“If the storm stays on its current path, it will be the worst in more than 100 years”: Milton, maximum category hurricane, threatens Mexico and Florida

“If the storm stays on its current path, it will be the worst in more than 100 years”: Milton, maximum category hurricane, threatens Mexico and Florida
“If the storm stays on its current path, it will be the worst in more than 100 years”: Milton, maximum category hurricane, threatens Mexico and Florida

Hurricane Milton intensified “explosively” near the Yucatan Peninsula in Mexico, before its expected arrival on the night of Wednesday October 9 to Thursday October 10, in Florida, already affected by the destructive passage of Helen at the end september.

The arrival of this category 5 hurricane (the maximum on the Saffir-Simpson scale) comes at a time when Republicans and Democrats continue to argue over the response of federal authorities to the cataclysm caused by Hurricane Helene, which caused at least 230 dead in the southeast of the United States.

“If the storm stays on its current path, it will be the worst to hit the Tampa area in more than 100 years,” the weather services of this large Florida city warned on Monday.

Milton, is expected to make landfall in this southeastern American state, the third most populous in the United States, during the night from Wednesday to Thursday, after having skirted the northern coast of the Mexican Yucatan peninsula on Monday and Tuesday.

With “destructive winds” of up to 270 km/h, according to the latest bulletin from the American Hurricane Center (NHC), the tropical cyclone is expected to bring “destructive waves” to the Yucatan.

The new Mexican president Claudia Sheinbaum also alerted the population to the possibility of “torrential rains”.

Earlier Monday, workers in Yucatan barricaded doors and windows as fishermen returned their boats to port.

“Fierce”

Less than two weeks after Helene, residents of Florida were also preparing with concern for the arrival of this new hurricane.

“It’s too much,” sighs Ernst Bontemps as he attaches wooden planks to the windows of his clinic in St. Petersburg in west Florida.

“It’s really hard because we have already seen our city completely devastated” not long ago and “it’s starting again,” this 61-year-old gastroenterologist despairs.

Milton is a “fierce” hurricane, Republican Governor Ron DeSantis warned Monday.

“You have time to leave. So please do it,” he urged residents of at-risk areas. To facilitate these evacuations, the Florida authorities have announced that they will make penalties free.

Milton is expected to cross the state from southwest to northeast. Of Florida’s 67 counties, 51 are under a state of emergency order.

In Orlando, a city with numerous amusement parks in the center of the state, hundreds of cars were expected Monday under a gray sky for a distribution of sandbags.

Dominick Tucciarone, 29, told AFP that he had not planned to evacuate but admitted to being worried. “It’s been a long time since the eye of a hurricane passed over Orlando,” he said.

The Disney World theme park said on its website that it would remain open Tuesday.
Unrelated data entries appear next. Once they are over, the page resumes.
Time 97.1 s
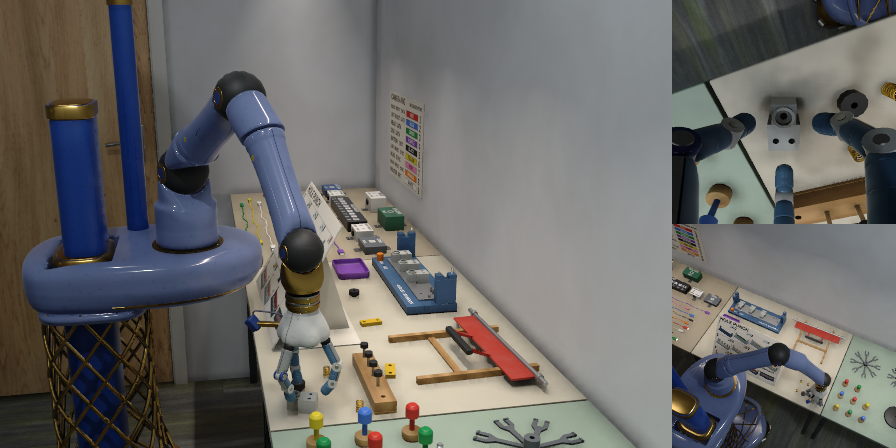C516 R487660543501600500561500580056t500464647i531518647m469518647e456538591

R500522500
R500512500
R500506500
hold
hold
In Tampa, zookeepers rushed to evacuate porcupines, elephants and even orangutans to protected areas.

The deadliest since 2005

By warming sea and ocean waters, climate change makes rapid intensification of storms more likely and increases the risk of more powerful hurricanes, scientists say.
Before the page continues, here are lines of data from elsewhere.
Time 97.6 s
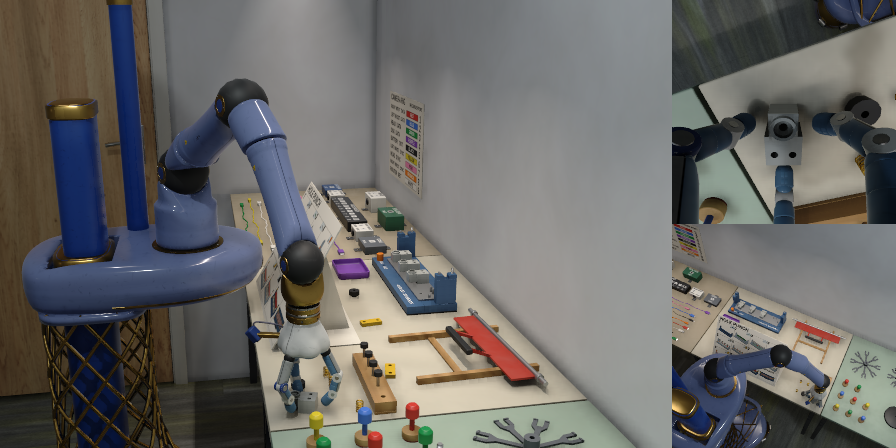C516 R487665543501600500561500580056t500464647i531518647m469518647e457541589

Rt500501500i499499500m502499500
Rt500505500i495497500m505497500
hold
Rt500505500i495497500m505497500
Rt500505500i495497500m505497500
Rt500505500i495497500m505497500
Temperatures in the North Atlantic have been evolving continuously for more than a year at record heat levels, well above historical records, according to public data from the American Meteorological Observatory (NOAA).
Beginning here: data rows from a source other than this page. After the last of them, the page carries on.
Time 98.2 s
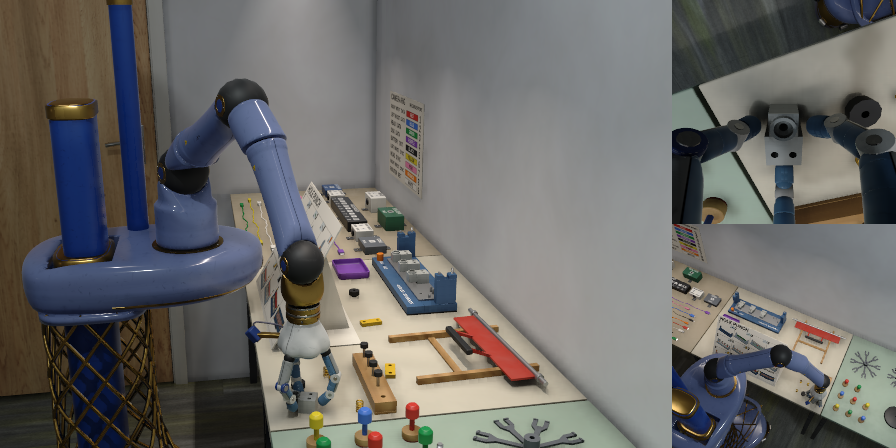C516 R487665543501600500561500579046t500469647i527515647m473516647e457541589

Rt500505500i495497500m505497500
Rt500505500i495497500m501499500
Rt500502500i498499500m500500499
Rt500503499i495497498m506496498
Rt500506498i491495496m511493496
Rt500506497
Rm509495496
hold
NOAA warned at the end of May that the hurricane season, which extends from early June to the end of November, was expected to be an extraordinary year in the region.

Milton intervenes even as emergency services are still hard at work to help the many victims of Hurricane Helene, the deadliest to hit the continental United States since Katrina in 2005.

Hélène, which caused destructive floods and caused at least 230 deaths across half a dozen states, took a political turn, in the middle of the American presidential campaign.

Republican candidate and former President Donald Trump accuses the federal state, led by Democrats, of having done too little, too late, to provide assistance to the disaster victims, which President Joe Biden and his vice-president Kamala Harris, candidate for the presidential election of November 5, candidate firmly.

“Playing political games right now, in these crisis situations – we are at the height of it – is simply irresponsible and selfish,” criticized Ms. Harris.

He added: “It’s playing politics, instead of doing the job you took an oath to do, which is putting the people first.”